The Rape of Mesopotamia: Behind the Looting of the Iraq Museum



April 16, 2009 - 3:30pm to 5:00pm

Harris School of Public Policy Studies, 1155 E. 60th Street, Room 140C

Lawrence Rothfield, University of Chicago

Rothfield will discuss his new book, out from the University of Chicago Press in April 2009.

On April 10, 2003, as the world watched a statue of Saddam Hussein come crashing down in the heart of Baghdad, a mob of looters attacked the Iraq National Museum. Despite the presence of an American tank unit, the pillaging went unchecked, and more than 15,000 artifacts—some of the oldest evidence of human culture—disappeared into the shadowy worldwide market in illicit antiquities. In the five years since that day, the losses have only mounted, with gangs digging up roughly half a million artifacts that had previously been unexcavated; the loss to our shared human heritage is incalculable.
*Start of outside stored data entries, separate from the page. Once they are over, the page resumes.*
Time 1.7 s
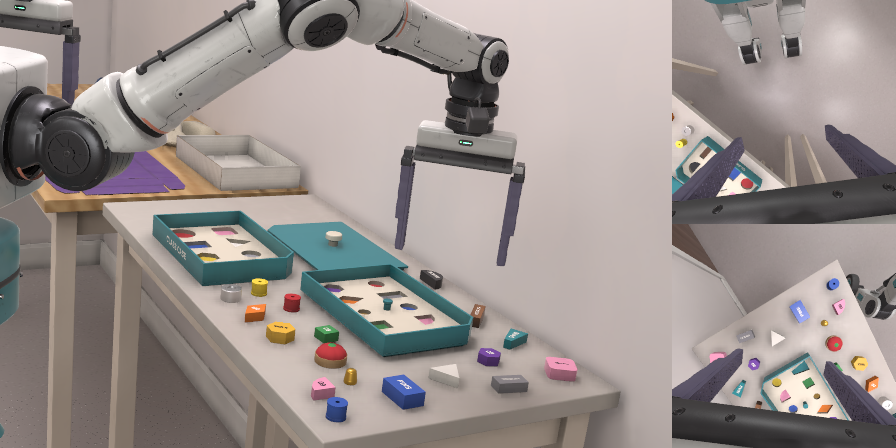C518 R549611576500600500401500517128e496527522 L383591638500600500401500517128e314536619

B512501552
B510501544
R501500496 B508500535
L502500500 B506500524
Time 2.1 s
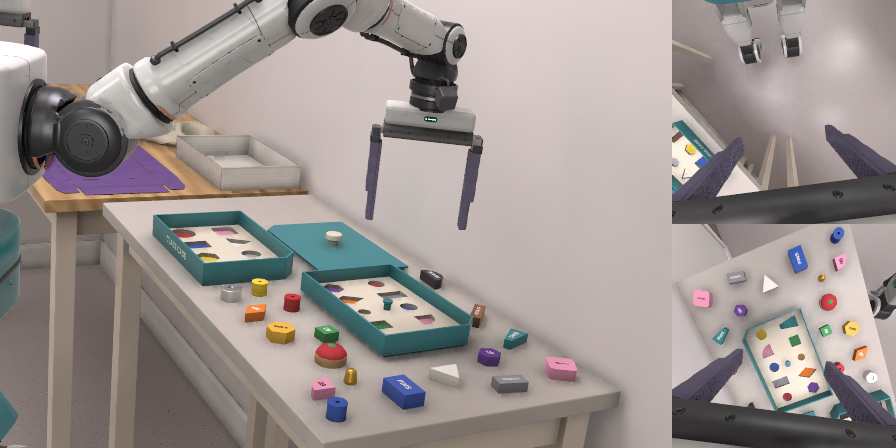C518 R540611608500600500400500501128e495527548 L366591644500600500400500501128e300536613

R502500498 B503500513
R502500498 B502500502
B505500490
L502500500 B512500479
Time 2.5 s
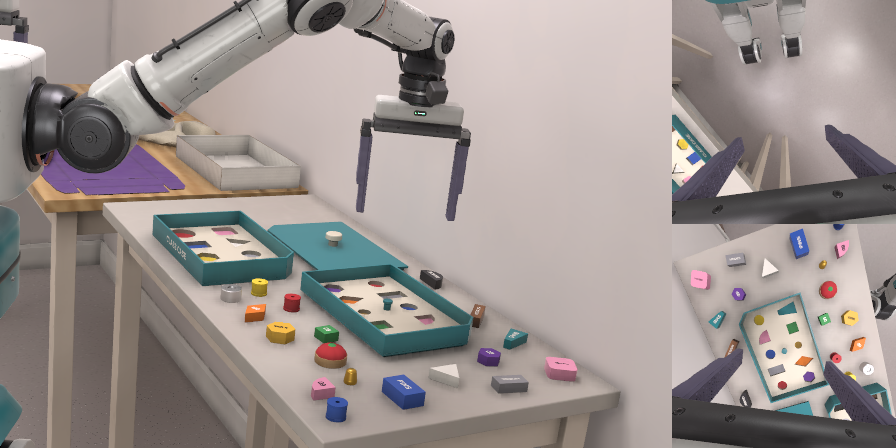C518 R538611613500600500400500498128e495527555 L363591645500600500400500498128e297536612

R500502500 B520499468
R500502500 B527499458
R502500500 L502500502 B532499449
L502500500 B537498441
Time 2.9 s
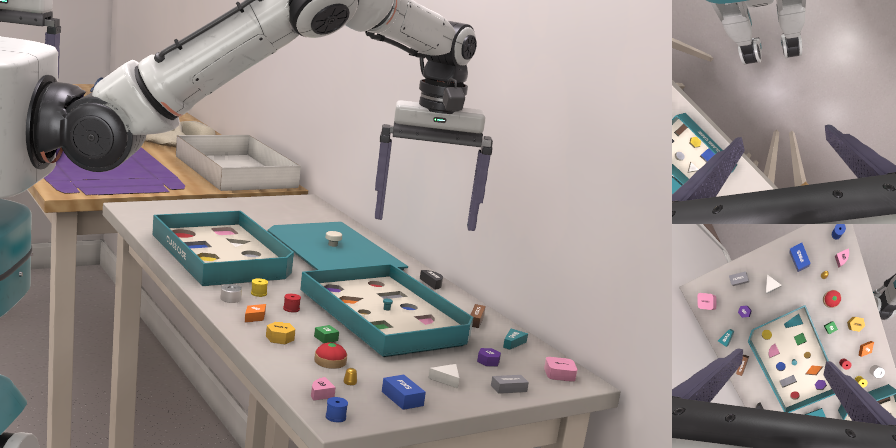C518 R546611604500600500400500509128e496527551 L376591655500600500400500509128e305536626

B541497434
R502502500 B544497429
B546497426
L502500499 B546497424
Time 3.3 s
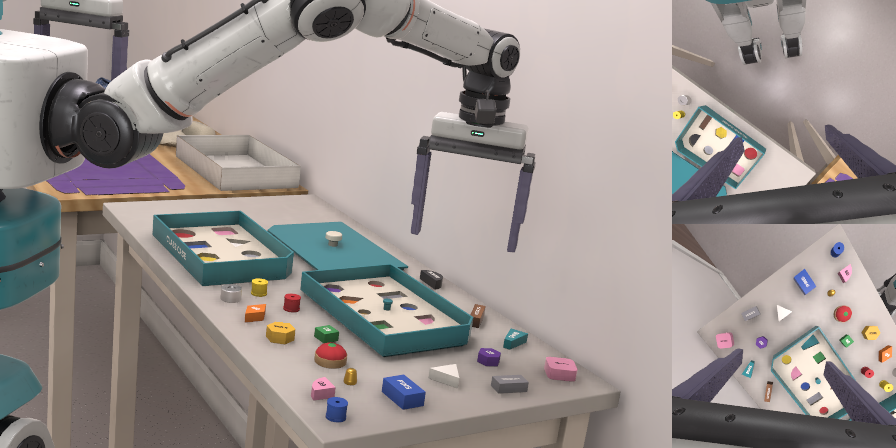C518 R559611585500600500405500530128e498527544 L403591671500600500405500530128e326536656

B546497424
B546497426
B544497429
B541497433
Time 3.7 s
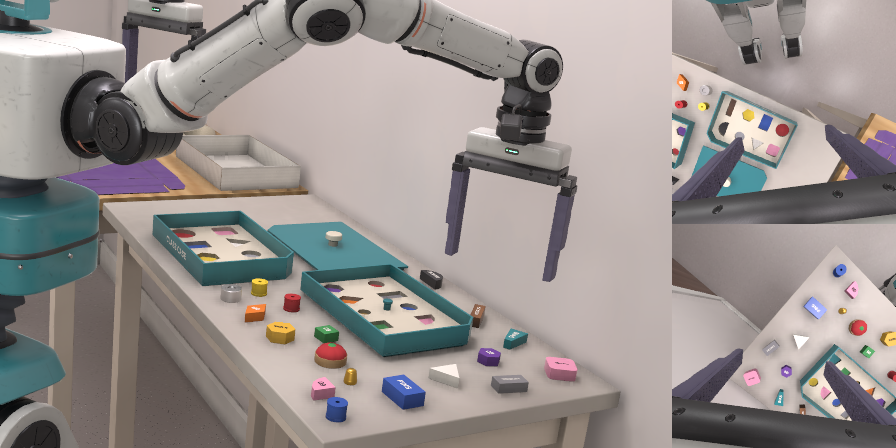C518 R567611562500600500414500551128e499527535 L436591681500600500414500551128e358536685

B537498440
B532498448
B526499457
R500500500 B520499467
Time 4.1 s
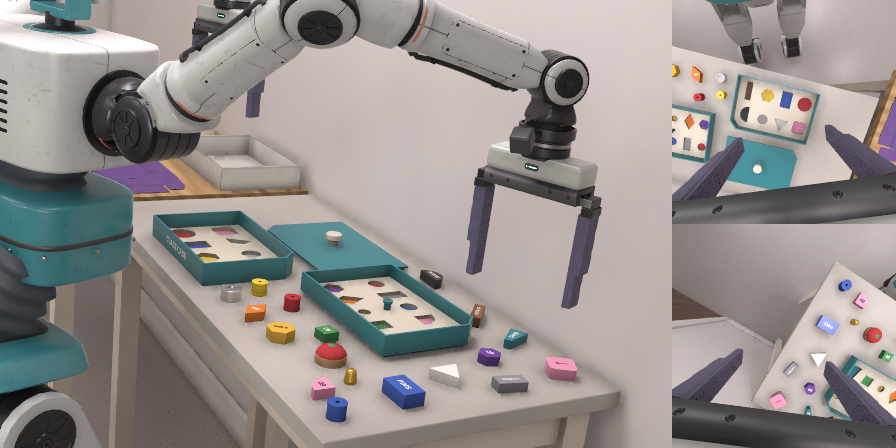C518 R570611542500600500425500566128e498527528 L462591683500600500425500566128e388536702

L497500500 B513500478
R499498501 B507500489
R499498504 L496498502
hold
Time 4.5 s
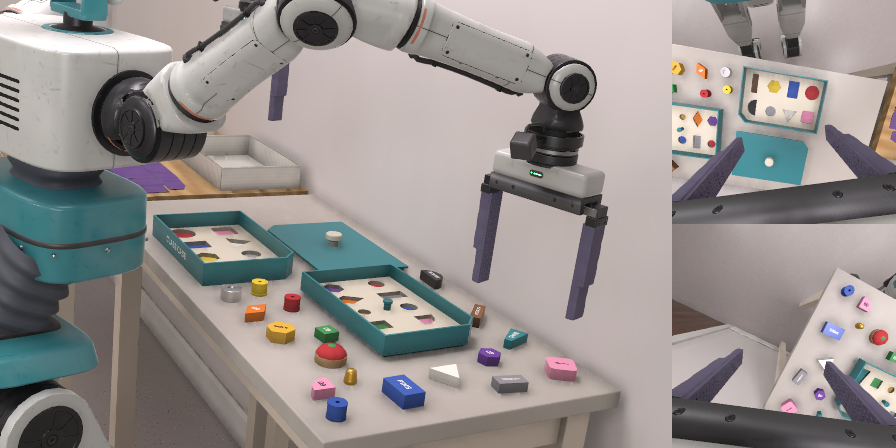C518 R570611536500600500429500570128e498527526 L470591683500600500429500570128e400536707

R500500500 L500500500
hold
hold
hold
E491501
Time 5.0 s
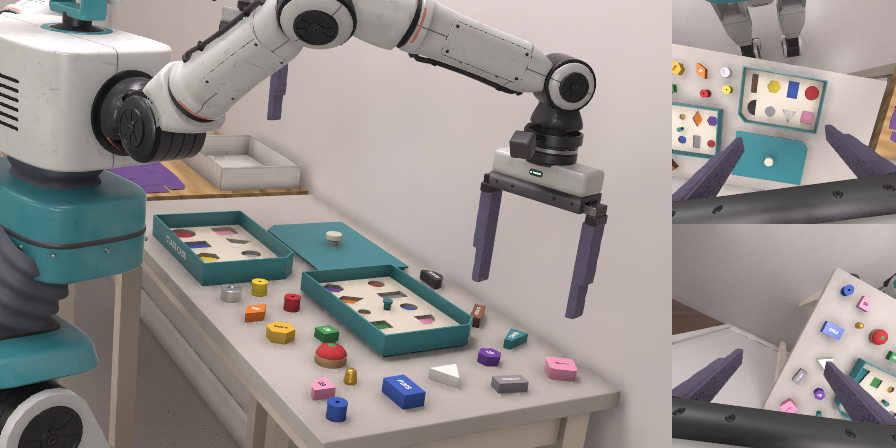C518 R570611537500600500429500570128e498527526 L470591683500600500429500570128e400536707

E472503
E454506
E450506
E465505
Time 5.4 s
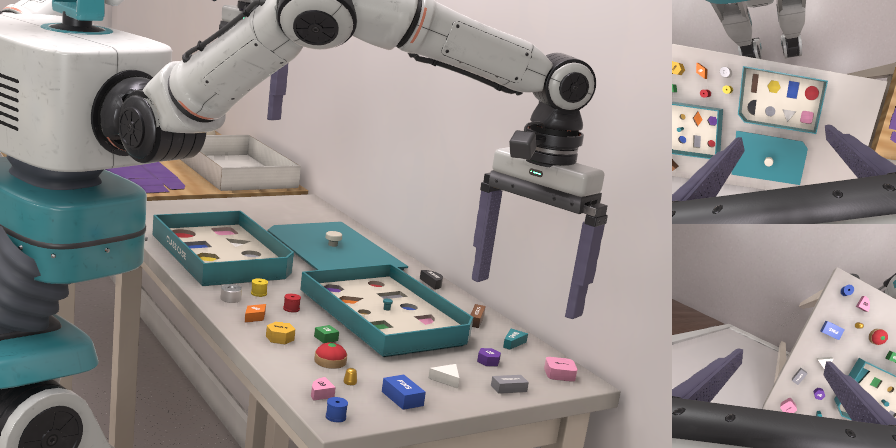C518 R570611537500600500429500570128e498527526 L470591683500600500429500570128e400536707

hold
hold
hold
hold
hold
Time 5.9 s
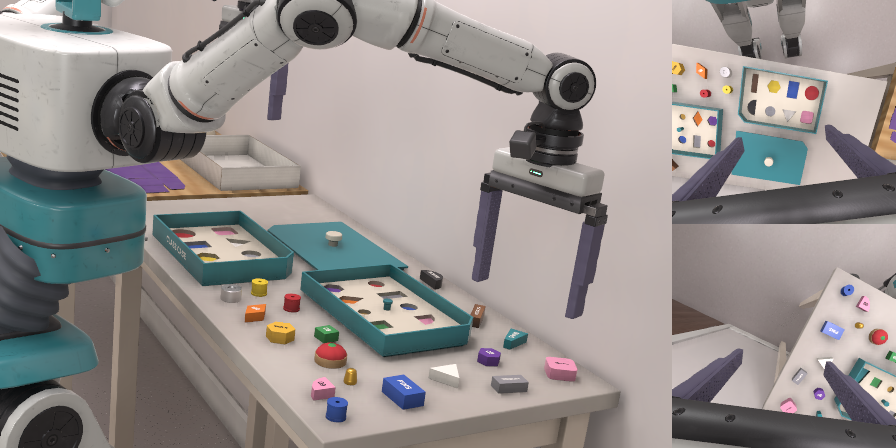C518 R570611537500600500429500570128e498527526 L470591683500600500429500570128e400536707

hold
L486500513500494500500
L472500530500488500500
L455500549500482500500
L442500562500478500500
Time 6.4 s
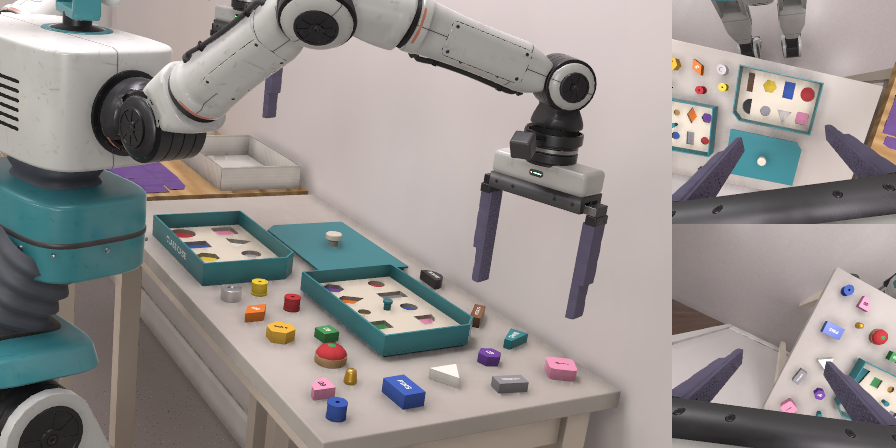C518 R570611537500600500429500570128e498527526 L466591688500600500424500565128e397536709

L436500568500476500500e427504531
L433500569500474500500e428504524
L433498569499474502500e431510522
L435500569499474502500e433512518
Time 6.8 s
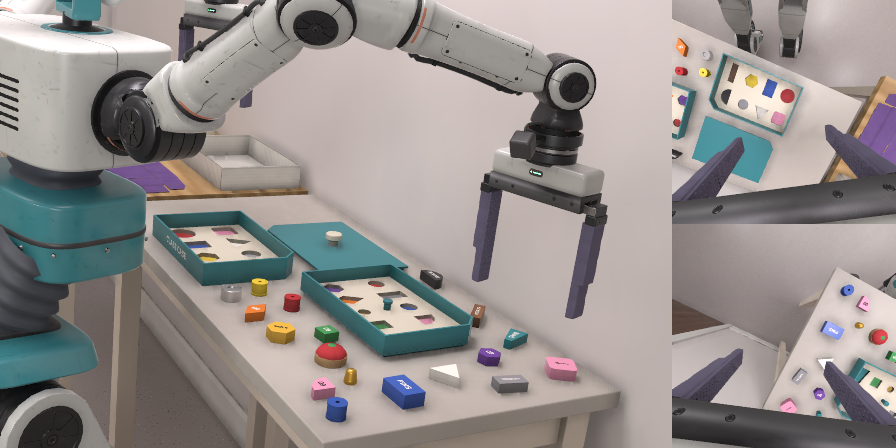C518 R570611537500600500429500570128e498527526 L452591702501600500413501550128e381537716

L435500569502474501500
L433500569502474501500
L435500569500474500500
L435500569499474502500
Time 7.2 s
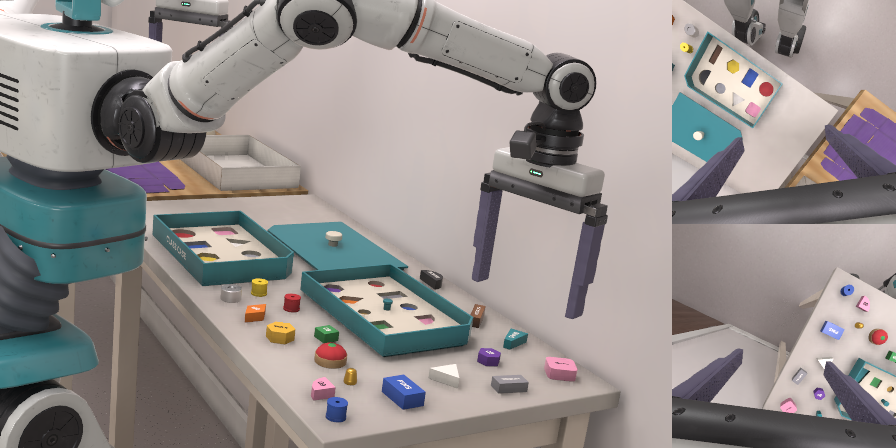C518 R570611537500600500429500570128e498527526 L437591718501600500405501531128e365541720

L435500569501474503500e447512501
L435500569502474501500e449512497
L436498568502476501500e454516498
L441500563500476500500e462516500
  • What caused the U.S. failure to protect the museum?
  • Who should be responsible for planning to protect cultural heritage in the wake of an invasion?
  • How can the planning process be improved to prevent what happened in Iraq from happening again elsewhere?

Read more about The Rape of Mesopotamia.

Read about Antiquities Under Siege – a volume of essays by experts in law, foreign affairs, archaeology and the military, edited by Rothfield.

Lawrence Rothfield is co-founder of the Cultural Policy Center, and serves as its associate director for graduate studies. He is an associate professor of English and comparative literature at the University of Chicago. His major publications include Vital Signs, a book about the social function of the nineteenth-century novel; two volumes of edited essays: Unsettling "Sensation": Arts Policy Lessons from the Brooklyn Museum of Art Controversy(Rutgers University Press, 2001) and Antiquities under Siege: Cultural Heritage Protection after the Iraq War (AltaMira Press, 2008); and a study of the music industry and live music scene in Chicago, Chicago Music City. The next phases of Rothfield’s multiphase project on the protection of cultural heritage during wartime will focus on new ways of regulating and policing the international market for illicit antiquities, and on the ethics of collecting.